Sit-down scooters and mopeds have been a popular form of transportation in Europe for decades, and have recently been finding favor in the US as well, as an increasing number of companies have started offering electric versions as part of their lineup.
Vespa, perhaps the most famous scooter maker of all, has finally dropped the veil on the production plans of their first electric Vespa, the Elettrica.
The Vespa Elettrica has been a long time in the making, as Piaggio has teased us with the concept for nearly two years.
But now the Italian company is putting its scooters where its mouth is by releasing final details on the production and availability of the electric versions of their iconic scooters.

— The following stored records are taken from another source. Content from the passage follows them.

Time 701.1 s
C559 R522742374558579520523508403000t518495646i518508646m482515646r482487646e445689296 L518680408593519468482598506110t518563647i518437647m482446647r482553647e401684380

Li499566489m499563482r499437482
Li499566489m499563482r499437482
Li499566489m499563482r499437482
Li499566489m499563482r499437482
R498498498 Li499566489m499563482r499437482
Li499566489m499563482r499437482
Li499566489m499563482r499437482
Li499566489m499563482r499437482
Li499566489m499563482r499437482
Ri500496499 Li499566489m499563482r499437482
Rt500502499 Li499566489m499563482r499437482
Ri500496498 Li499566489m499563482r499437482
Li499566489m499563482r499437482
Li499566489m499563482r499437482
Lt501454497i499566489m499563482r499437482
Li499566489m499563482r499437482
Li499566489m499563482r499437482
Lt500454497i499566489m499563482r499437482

According to an announcement made today, Piaggio will begin producing the Vespa Elettrica next month.
Sales of the Elettrica will begin in October through a dedicated website, which is yet to be announced. Piaggio says that initial sales will be limited, and will expand throughout November, timed to coincide with EICMA 2018, also known as the Milan Motorcycle Show.
Though sales will initially be for Europe only, Piaggio plans to expand availability of the Vespa Elettrica to the US and Asia in early 2019.

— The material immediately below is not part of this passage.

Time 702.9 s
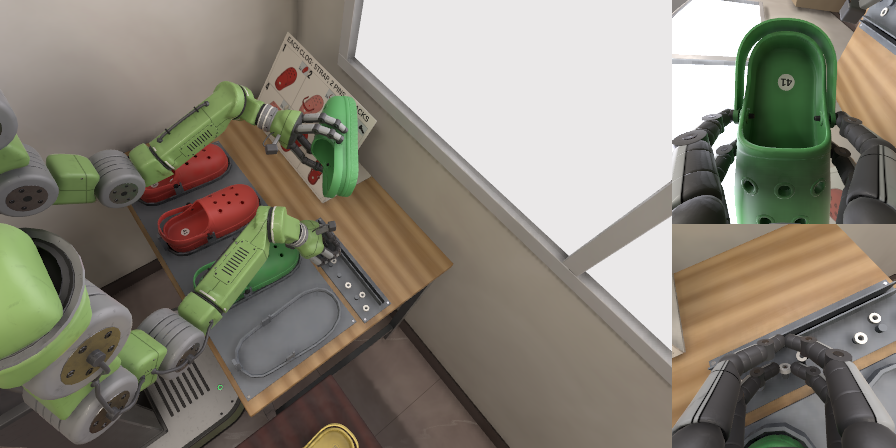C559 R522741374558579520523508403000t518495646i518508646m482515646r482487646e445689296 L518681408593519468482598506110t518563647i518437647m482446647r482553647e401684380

Fittingly, the new electric Vespa will be breathed to life in the same location as the original Vespa over 7 decades ago. According to Piaggio:
“The long-awaited electric version of the most famous and loved scooter in the world will be born in the Pontedera plant, in the province of Pisa, the same location where Vespa was born in the spring of 1946 and that today is one of the world’s technological leaders in terms of design, development and production of advanced mobility solutions.”
The Vespa Elettrica will have similar performance to a standard 50cc scooter. The scooter will feature a brushless DC motor rated for 2 kW (2.7 hp) continuous and 4 kW (5.4 hp) peak power. The motor should be plenty peppy, with a torque rating of over 200 Nm (148 ft-lbs).
The lithium battery is designed to last 100 km (60 mi) and can be recharged in 4 hours. It should also last for 1,000 charge cycles, which the company says will translate to around 50,000-70,000 km (31,000-43,000 mi) of real world riding, or around 10 years for most riders.
The top speed hasn’t been announced, but there will apparently be a slower “Eco” mode as well that limits speed to 30 km/h (19 mph).
Though many electric scooters lack storage space due to the batteries filling the under-seat compartment, the Elettrica should still have enough storage space to fit a helmet.
Piaggio has big plans for the Elettrica, including a suite of smart and AI features that sound like they belong more in a Tesla than a scooter:
“Vespa Elettrica represents only the first step of the Piaggio Group towards new horizons of smart interconnectivity between vehicles and people. Vespa Elettrica will be prepared to adopt, in the near future, solutions currently under development for Gita, the robot being built in Boston by Piaggio Fast Forward (which will go into production at the beginning of 2019), such as artificial intelligence systems with adaptive and sensitive behaviors every input from the driver. They will recognize the presence of people and vehicles in their vicinity, contribute to the driver’s ability to anticipate potential risks, signal traffic and offer an alternative route, and provide instant mappings that will help improve the safety and efficiency of urban traffic. This new generation of vehicles will know its owner well: it will recognize it in an automated way without key or remote control, it will anticipate its habits, user experience that we can hardly imagine today.”
Though the price of the Vespa Elettrica has not yet been announced, it won’t come cheap. According to Piaggio:
“The price will be aligned to the high end of the Vespa range currently on the market.”
For reference, some of the nicer Vespa models on the market cost over $7,000 in the US, with special editions reaching $10,000.
In addition to the Vespa Elettrica, Piaggio is also planning to produce the Elettrica X, a hybrid version that has a smaller 50 km (31 mi) range battery and a small engine used as a generator to provide a total of 200 km (124 mi) of range. The engine should kick on automatically when the battery runs low. But if used for less than 50 km at a time, the Elettrica X should be able to function as a purely electric vehicle, much like the Chevy Volt.
The electric Vespa is a no-brainer for the company.
Scooters already sell easily all over Europe and their popularity is even expanding in the US.
Their lower power also means you can get away with a relatively smaller motor and batteries, making them cheaper to produce.
So basically, this day was inevitable.
The Vespa Elettrica is no doubt going to be one of the sexier electric scooters available, once it is released.
With the money people spend on the automotive industry in Italy, I have no doubt it will sell well there. I can already see bankers in Armani suits zipping silently around Rome on Elettricas.
I’ll be curious to see how it fares outside of Europe though, and whether Americans are ready to fork over that kind of cash for a designer EV.